Отныне богатые роды начали всеми способами искать себе точки опоры; они приобретали умение привлекать бедных людей, принимая на себя охрану их прав, приходя к ним на помощь и словом и делом, исполняя их поручения в городе, давая им деньги взаймы, делая подарки и держа открытым дом, чтобы выставить себя друзьями народа. Несколько родов соперничали друг с другом в этих заботах, все сильнее понуждая тем друг друга принимать обособленный характер партии; каждый род водружал свое собственное знамя; каждое направление, проявившееся в народе, имело своих представителей; не было их лишь у политики взаимного согласия. И Солон, основывавший свое влияние на соглашении граждан между собой, бессильно стоял среди борющихся партий и видел, как перед ним распадалось дело всей его жизни, он увидел, что судьба его страны снова поставлена в зависимость от кровавых переворотов и что государство, словно корабль перед самым входом в гавань, снова отброшено в пучину бушующего моря.
В этих условиях оказалось великим счастьем, что вследствие древнейшей совместной оседлости населения в самих Афинах и в их окрестностях страна была так прочно объединена, что могла считаться обеспеченной от распадения. Аттика без Афин была немыслима; иначе под влиянием различных семей, имевших в руках средства для введения тирании, образовались бы различные мелкие владения, подобные тем, на которые распалась Арголида. Теперь же речь шла лишь о том, кто из вождей партий всех искуснее и смелее сумеет воспользоваться своим положением и стать повелителем Афин и Аттики.

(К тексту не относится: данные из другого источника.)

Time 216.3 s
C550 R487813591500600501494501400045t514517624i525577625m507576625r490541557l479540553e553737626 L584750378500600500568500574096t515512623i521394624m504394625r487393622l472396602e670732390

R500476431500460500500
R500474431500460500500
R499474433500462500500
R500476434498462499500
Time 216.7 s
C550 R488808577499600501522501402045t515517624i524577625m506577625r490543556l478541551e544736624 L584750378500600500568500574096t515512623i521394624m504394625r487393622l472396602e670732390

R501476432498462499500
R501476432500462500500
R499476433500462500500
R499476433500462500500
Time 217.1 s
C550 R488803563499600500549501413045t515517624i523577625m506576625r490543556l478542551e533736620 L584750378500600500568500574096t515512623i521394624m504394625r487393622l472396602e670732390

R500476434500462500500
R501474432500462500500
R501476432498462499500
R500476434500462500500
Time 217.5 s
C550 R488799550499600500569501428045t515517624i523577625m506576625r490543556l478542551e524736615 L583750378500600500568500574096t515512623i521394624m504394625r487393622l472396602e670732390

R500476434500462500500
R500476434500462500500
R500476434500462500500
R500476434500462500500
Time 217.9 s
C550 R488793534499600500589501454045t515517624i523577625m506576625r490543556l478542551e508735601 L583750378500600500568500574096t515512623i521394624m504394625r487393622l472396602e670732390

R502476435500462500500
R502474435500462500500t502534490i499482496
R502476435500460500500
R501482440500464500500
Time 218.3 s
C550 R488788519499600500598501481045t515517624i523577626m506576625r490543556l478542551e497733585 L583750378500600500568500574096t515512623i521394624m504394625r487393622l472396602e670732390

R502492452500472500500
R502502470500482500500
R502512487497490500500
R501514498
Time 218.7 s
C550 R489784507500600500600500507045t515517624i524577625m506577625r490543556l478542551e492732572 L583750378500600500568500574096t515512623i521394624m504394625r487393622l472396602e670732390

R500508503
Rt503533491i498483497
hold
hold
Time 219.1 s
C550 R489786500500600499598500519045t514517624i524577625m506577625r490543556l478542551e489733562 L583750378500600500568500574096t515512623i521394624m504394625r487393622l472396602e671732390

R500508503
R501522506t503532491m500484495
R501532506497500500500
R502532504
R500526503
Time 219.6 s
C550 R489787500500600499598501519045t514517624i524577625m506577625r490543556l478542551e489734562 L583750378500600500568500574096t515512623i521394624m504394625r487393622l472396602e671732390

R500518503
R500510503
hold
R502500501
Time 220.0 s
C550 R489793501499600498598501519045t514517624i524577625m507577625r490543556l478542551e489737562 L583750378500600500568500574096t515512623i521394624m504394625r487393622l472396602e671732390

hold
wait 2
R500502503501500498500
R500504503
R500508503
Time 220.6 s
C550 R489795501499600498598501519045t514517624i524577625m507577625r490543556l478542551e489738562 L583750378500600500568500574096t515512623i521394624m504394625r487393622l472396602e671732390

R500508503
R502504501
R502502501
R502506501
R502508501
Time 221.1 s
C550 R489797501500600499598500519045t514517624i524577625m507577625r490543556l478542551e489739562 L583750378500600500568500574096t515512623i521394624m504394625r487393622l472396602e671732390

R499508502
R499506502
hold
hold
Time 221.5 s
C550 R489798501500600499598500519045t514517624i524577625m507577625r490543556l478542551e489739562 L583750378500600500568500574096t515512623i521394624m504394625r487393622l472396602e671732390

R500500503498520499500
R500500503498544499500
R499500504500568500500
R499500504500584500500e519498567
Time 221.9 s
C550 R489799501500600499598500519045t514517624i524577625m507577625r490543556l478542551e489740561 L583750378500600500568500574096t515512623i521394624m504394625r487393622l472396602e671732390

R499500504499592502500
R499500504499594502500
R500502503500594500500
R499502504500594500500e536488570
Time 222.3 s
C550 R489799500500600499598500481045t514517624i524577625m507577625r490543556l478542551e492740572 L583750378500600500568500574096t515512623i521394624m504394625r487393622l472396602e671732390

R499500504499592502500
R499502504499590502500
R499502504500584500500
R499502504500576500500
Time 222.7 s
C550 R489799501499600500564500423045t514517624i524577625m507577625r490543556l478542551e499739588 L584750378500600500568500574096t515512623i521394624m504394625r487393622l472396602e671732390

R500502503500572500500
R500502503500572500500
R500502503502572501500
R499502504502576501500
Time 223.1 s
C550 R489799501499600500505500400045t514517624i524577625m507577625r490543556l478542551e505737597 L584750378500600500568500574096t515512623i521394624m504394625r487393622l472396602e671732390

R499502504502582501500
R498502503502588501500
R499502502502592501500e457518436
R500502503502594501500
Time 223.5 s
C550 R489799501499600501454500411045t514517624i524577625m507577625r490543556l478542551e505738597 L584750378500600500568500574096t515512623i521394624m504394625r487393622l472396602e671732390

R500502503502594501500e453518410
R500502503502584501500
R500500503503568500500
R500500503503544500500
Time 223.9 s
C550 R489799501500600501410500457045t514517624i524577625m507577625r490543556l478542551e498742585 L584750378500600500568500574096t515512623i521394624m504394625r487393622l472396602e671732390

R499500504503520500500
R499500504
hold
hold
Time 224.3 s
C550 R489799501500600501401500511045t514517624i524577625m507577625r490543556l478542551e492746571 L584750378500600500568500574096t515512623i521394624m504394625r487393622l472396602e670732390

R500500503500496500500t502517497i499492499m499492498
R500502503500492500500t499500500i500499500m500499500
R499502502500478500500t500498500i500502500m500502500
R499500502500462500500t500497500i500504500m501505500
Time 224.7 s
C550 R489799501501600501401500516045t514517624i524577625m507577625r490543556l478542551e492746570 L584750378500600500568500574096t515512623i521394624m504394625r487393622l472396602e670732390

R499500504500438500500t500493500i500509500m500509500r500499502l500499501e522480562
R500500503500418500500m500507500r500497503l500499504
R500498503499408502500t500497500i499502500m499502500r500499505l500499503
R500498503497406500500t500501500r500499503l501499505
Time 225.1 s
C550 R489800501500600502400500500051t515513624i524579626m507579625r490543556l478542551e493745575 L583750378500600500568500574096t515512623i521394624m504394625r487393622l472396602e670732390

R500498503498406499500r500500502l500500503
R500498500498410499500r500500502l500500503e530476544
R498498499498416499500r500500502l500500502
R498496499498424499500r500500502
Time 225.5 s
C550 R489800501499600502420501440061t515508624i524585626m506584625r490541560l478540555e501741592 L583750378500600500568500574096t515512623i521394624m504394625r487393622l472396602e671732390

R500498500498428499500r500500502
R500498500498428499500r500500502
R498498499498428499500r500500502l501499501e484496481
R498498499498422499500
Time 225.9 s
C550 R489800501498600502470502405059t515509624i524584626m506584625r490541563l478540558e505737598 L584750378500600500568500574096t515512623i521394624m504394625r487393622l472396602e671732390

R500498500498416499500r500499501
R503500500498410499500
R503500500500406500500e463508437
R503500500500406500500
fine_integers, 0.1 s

В борьбе партий тот имеет всегда значительное преимущество, кто намерен идти дальше других и опирается на ту часть населения, у которой скопилось больше недовольства. В данном случае такими людьми были бедняки, пастухи, угольщики и виноделы в горах. Они находили, что Солон не оправдал их ожиданий, они рассчитывали на прямые выгоды, на раздачу земель, на уравнение земельной собственности. Здесь было легче всего взволновать страсти; здесь пришлось бы иметь дело с людьми, которым нечего было терять и которые могли только выиграть от движения, здесь возбуждающее слово должно было найти благоприятную почву. Речь же нигде не была такой силой, как среди легко возбуждающегося и охочего послушать афинского народа. Поэтому образование в среде аттических эвпатридов издавна направлялось предпочтительно к развитию ораторского искусства, и та сила, которой Солон пользовался для блага страны, должна была теперь служить эгоистическим целям вожаков партий.